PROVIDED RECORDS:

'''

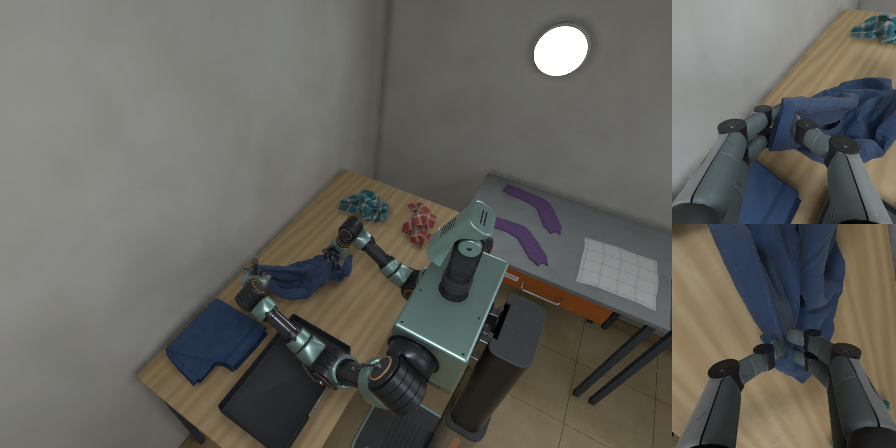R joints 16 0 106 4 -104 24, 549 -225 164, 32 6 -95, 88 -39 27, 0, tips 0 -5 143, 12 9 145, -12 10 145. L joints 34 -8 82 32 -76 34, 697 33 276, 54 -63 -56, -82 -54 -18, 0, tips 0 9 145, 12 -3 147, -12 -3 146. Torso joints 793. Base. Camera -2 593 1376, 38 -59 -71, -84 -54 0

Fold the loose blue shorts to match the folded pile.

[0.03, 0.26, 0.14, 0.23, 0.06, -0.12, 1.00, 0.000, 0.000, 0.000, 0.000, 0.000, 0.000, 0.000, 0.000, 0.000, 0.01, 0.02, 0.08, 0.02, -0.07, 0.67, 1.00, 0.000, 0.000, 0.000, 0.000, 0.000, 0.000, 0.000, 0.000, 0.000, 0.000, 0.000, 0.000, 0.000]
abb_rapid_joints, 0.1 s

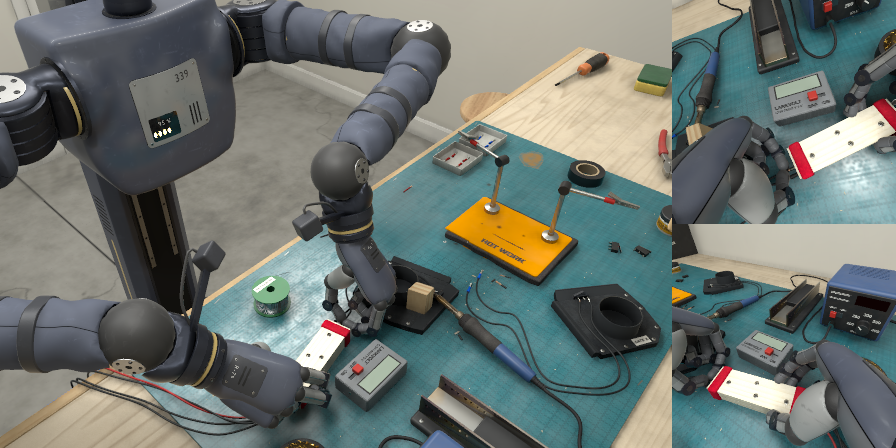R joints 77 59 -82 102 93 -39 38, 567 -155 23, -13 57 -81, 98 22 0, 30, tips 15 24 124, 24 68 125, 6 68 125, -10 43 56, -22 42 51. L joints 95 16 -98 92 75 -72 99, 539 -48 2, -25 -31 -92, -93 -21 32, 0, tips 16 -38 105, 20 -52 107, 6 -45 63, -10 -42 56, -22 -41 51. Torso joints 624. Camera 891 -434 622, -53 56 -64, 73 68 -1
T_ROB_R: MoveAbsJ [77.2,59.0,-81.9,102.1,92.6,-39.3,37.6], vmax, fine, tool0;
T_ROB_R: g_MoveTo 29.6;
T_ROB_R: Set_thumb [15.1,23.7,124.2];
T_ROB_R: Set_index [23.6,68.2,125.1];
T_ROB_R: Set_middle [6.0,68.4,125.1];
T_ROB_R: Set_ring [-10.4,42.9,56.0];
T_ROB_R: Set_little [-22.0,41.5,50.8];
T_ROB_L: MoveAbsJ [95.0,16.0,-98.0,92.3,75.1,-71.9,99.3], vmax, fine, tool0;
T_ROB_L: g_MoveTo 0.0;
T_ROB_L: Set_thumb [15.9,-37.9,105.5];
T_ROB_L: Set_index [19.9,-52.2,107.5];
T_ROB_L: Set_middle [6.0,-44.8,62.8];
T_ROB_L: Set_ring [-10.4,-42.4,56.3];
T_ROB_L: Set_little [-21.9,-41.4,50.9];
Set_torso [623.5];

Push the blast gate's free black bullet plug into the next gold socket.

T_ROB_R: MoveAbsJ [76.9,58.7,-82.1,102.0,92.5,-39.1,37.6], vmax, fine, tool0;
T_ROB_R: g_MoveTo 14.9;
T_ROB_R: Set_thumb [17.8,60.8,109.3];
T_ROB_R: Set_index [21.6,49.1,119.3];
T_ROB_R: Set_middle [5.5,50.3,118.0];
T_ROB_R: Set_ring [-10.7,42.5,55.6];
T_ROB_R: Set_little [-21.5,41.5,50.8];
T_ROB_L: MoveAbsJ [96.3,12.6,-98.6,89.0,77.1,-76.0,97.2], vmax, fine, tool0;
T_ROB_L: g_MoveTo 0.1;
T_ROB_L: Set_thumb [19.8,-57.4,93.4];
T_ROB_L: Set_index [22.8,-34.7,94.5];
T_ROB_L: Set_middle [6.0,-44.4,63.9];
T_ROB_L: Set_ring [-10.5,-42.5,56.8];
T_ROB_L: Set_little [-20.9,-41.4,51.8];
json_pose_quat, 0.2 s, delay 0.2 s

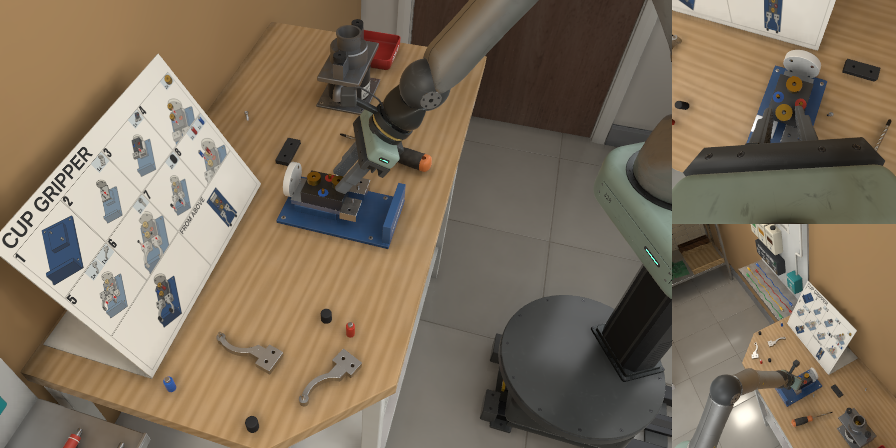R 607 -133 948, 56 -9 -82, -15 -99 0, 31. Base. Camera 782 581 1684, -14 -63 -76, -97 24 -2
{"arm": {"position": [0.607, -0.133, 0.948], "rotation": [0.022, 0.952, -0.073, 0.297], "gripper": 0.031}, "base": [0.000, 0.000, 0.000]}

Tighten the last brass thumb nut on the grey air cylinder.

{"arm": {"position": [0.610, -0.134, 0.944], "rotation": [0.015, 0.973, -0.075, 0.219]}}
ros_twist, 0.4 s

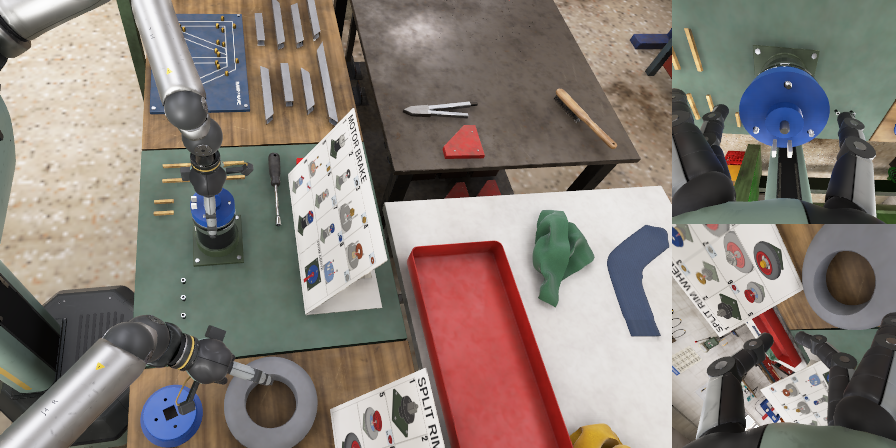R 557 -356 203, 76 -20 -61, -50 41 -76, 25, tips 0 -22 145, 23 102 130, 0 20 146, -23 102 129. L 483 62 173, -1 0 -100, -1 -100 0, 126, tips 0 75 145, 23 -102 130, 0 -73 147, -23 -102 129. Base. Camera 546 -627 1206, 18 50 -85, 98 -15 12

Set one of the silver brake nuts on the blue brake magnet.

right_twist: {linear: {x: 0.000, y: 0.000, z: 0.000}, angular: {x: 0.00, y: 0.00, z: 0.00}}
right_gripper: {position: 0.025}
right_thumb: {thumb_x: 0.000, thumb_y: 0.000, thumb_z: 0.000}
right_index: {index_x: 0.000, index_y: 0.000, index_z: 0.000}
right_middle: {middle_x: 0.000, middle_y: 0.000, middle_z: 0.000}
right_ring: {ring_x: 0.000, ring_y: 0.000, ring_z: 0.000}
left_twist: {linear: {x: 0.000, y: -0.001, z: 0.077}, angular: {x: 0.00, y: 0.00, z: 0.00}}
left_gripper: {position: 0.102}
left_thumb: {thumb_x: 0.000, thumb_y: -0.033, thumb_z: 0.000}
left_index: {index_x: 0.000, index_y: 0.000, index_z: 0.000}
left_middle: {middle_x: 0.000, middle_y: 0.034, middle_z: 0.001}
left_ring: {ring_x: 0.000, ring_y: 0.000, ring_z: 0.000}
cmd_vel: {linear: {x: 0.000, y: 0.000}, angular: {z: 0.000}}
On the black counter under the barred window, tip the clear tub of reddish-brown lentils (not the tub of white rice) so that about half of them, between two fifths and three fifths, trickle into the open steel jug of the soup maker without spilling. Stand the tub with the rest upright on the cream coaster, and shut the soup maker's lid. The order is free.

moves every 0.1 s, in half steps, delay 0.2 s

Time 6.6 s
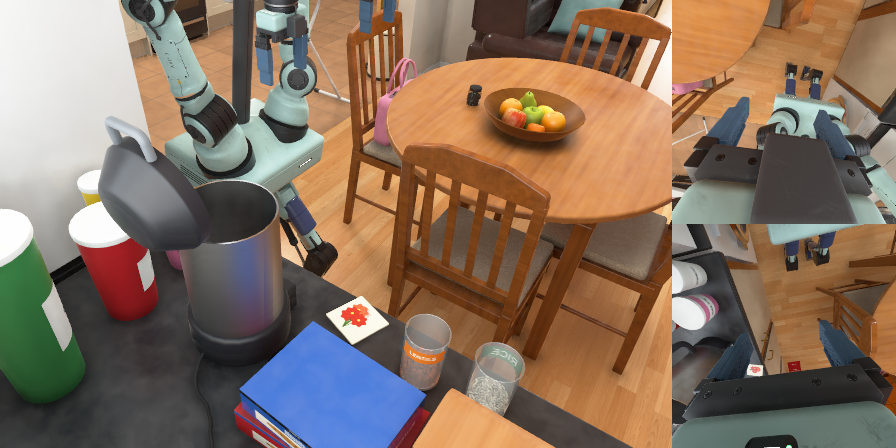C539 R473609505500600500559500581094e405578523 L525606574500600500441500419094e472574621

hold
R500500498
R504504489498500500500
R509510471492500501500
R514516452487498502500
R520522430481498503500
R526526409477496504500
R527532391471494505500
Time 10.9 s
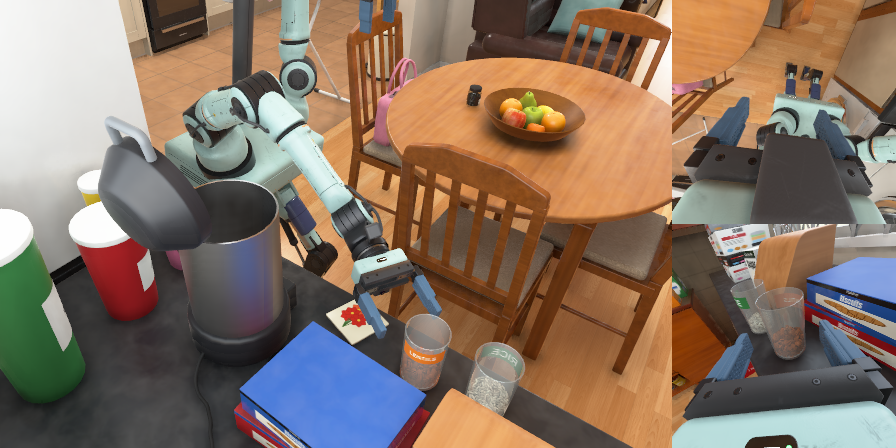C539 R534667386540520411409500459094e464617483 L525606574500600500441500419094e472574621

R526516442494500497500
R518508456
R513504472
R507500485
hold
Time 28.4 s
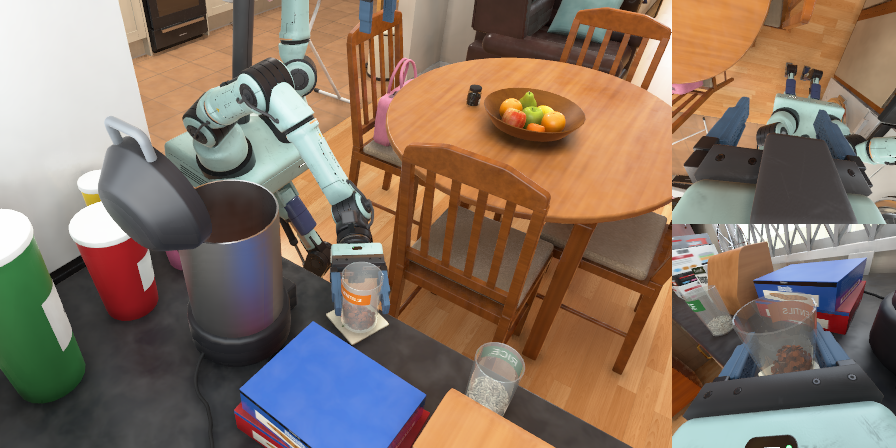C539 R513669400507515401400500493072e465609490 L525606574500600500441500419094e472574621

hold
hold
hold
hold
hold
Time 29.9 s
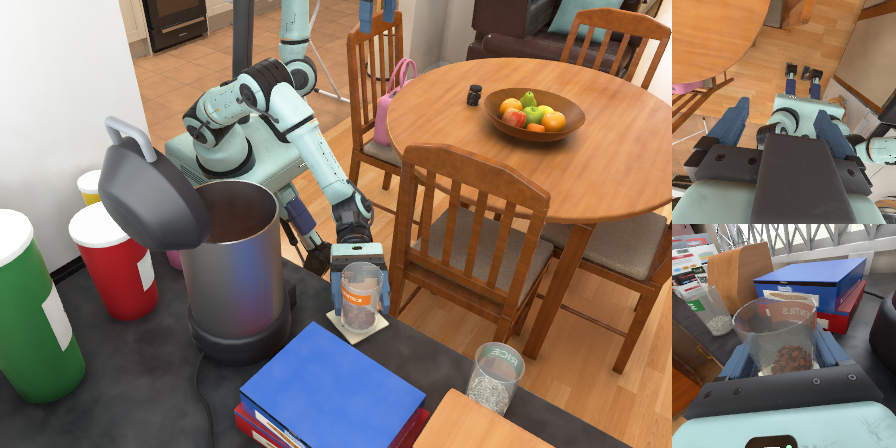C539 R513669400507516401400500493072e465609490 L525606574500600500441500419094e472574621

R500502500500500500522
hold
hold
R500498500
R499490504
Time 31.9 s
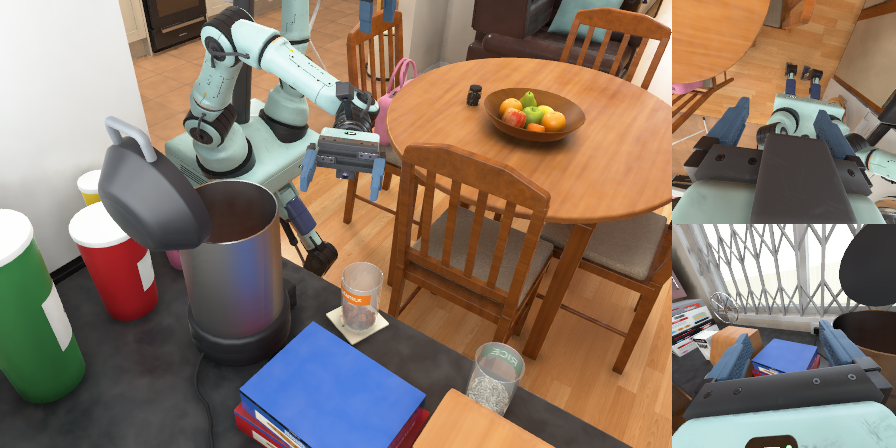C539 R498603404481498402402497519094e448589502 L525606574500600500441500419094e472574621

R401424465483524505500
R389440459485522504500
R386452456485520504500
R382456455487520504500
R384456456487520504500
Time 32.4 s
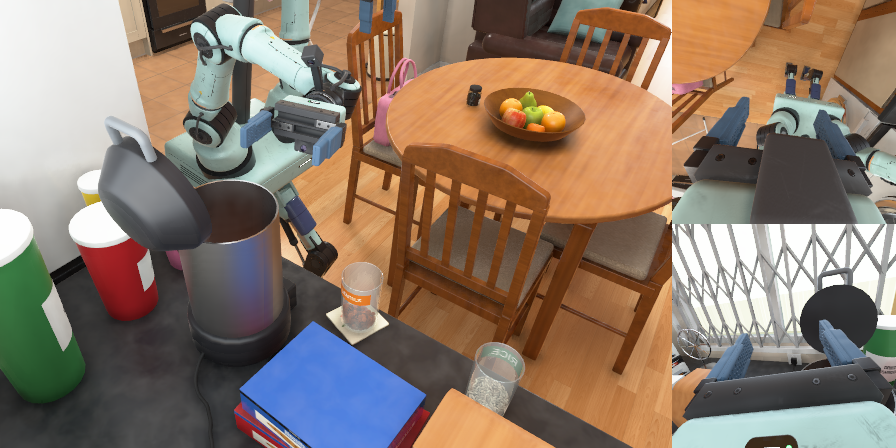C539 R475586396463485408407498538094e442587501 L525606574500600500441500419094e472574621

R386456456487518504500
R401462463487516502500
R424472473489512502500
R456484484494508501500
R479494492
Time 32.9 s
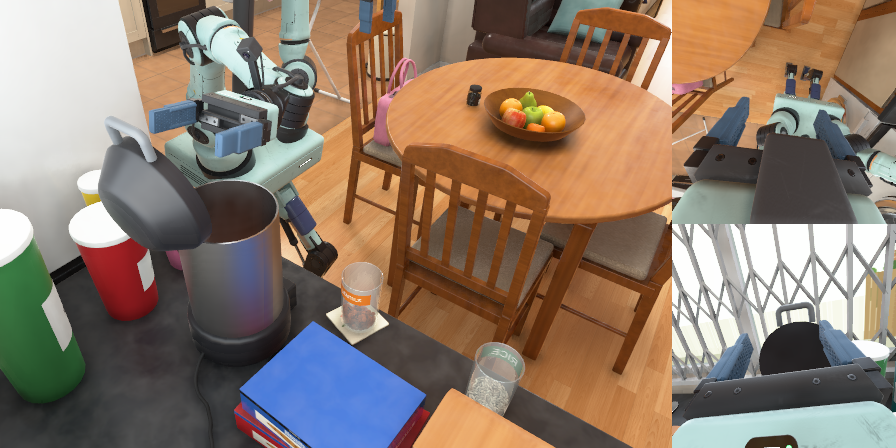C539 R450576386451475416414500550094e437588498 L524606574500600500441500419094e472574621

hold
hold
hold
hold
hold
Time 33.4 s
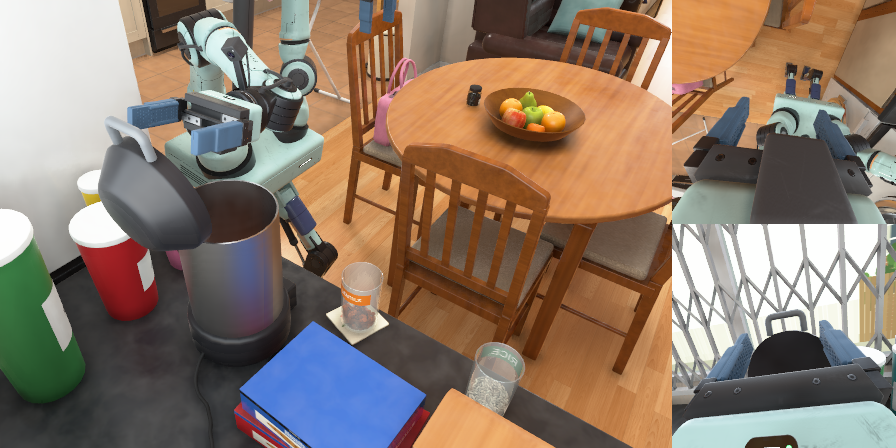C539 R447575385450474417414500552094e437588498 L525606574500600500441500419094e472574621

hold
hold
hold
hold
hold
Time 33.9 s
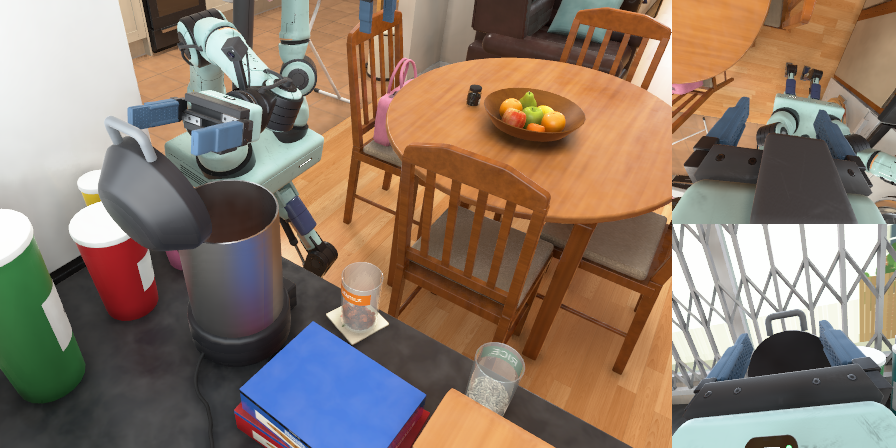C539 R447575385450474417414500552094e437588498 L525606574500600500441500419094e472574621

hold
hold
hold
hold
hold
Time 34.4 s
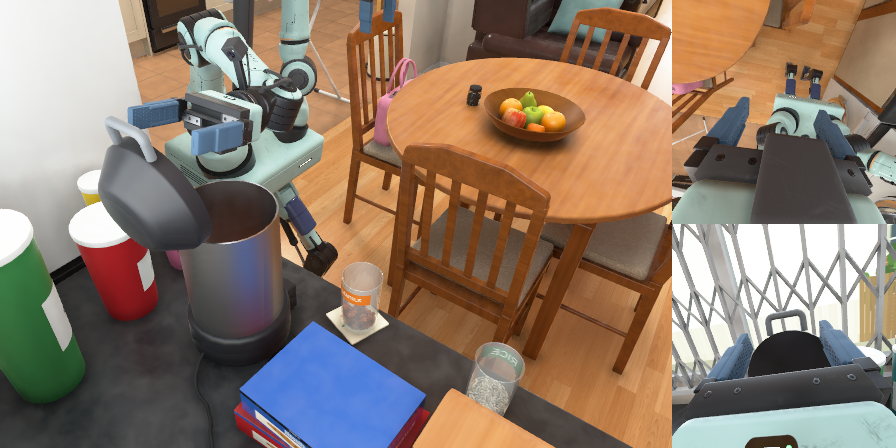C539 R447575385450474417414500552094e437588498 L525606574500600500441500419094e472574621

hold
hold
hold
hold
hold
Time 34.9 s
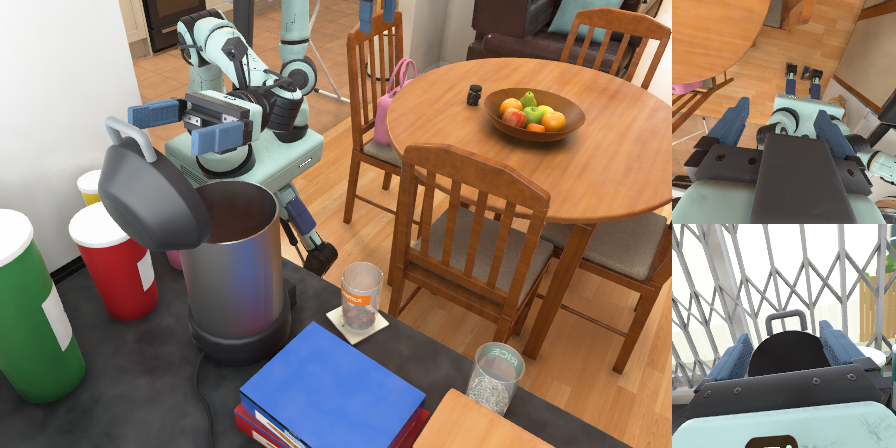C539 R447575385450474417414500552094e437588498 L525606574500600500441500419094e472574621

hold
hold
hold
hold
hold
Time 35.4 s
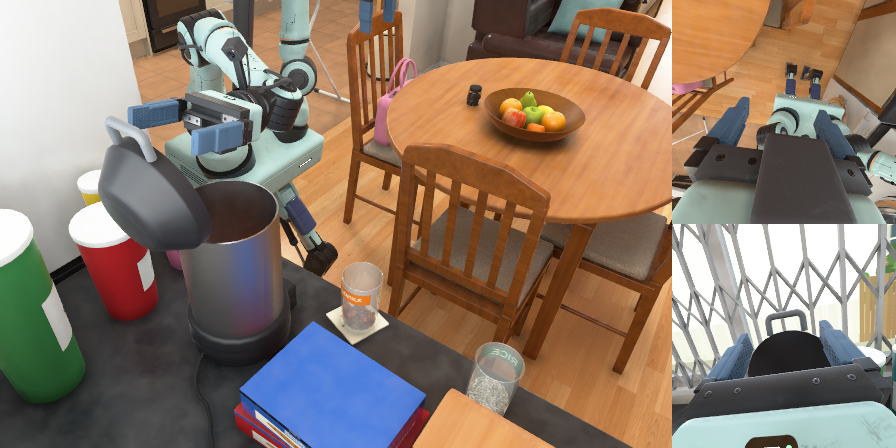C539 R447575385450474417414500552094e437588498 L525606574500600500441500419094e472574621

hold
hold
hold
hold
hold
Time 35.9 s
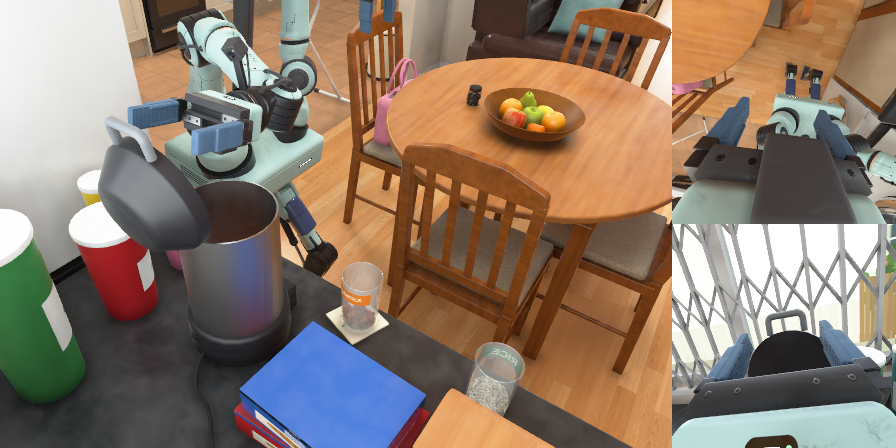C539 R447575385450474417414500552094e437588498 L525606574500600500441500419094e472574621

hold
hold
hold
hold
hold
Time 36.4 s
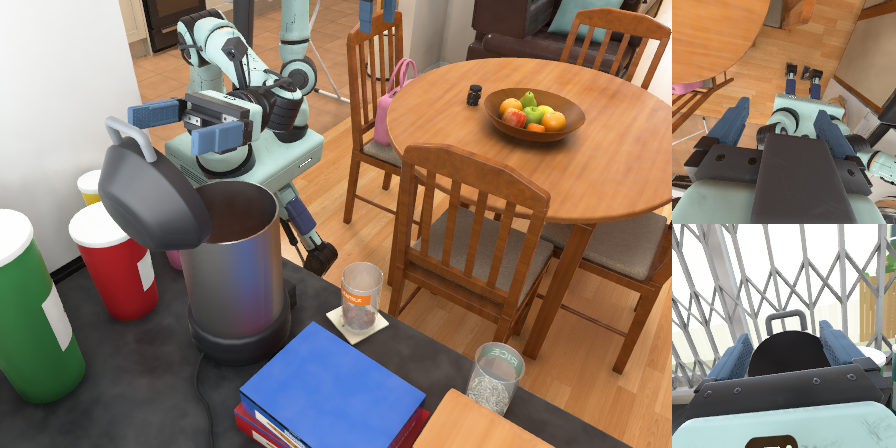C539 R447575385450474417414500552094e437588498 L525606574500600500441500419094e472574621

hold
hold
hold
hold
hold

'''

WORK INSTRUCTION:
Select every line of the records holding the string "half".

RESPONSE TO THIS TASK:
On the black counter under the barred window, tip the clear tub of reddish-brown lentils (not the tub of white rice) so that about half of them, between two fifths and three fifths, trickle into the open steel jug of the soup maker without spilling. Stand the tub with the rest upright on the cream coaster, and shut the soup maker's lid. The order is free.
moves every 0.1 s, in half steps, delay 0.2 s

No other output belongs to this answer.